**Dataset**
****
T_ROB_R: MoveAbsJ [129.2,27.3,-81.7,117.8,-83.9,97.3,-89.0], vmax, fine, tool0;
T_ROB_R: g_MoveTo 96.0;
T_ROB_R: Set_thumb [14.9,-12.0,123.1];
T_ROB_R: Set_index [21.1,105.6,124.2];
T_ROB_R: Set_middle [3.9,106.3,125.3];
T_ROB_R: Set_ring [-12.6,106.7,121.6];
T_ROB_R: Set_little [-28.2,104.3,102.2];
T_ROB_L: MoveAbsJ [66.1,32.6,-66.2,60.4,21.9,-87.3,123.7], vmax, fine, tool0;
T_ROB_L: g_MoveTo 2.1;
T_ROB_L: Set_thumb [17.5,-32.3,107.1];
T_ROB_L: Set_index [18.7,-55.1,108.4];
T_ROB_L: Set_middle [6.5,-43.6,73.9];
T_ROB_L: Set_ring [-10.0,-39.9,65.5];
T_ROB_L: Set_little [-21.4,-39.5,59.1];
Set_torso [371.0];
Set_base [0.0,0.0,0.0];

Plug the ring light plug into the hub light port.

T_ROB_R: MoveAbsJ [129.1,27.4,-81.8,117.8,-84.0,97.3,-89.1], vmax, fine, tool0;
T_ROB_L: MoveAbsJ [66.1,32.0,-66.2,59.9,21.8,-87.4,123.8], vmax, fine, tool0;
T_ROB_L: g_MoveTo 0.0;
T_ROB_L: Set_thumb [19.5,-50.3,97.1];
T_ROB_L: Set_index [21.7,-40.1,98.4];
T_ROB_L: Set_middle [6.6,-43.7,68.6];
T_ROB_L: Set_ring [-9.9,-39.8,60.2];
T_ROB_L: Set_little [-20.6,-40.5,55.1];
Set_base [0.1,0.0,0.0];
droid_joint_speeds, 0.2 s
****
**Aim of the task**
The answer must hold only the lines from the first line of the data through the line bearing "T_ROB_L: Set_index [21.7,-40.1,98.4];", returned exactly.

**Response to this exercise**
T_ROB_R: MoveAbsJ [129.2,27.3,-81.7,117.8,-83.9,97.3,-89.0], vmax, fine, tool0;
T_ROB_R: g_MoveTo 96.0;
T_ROB_R: Set_thumb [14.9,-12.0,123.1];
T_ROB_R: Set_index [21.1,105.6,124.2];
T_ROB_R: Set_middle [3.9,106.3,125.3];
T_ROB_R: Set_ring [-12.6,106.7,121.6];
T_ROB_R: Set_little [-28.2,104.3,102.2];
T_ROB_L: MoveAbsJ [66.1,32.6,-66.2,60.4,21.9,-87.3,123.7], vmax, fine, tool0;
T_ROB_L: g_MoveTo 2.1;
T_ROB_L: Set_thumb [17.5,-32.3,107.1];
T_ROB_L: Set_index [18.7,-55.1,108.4];
T_ROB_L: Set_middle [6.5,-43.6,73.9];
T_ROB_L: Set_ring [-10.0,-39.9,65.5];
T_ROB_L: Set_little [-21.4,-39.5,59.1];
Set_torso [371.0];
Set_base [0.0,0.0,0.0];

Plug the ring light plug into the hub light port.

T_ROB_R: MoveAbsJ [129.1,27.4,-81.8,117.8,-84.0,97.3,-89.1], vmax, fine, tool0;
T_ROB_L: MoveAbsJ [66.1,32.0,-66.2,59.9,21.8,-87.4,123.8], vmax, fine, tool0;
T_ROB_L: g_MoveTo 0.0;
T_ROB_L: Set_thumb [19.5,-50.3,97.1];
T_ROB_L: Set_index [21.7,-40.1,98.4];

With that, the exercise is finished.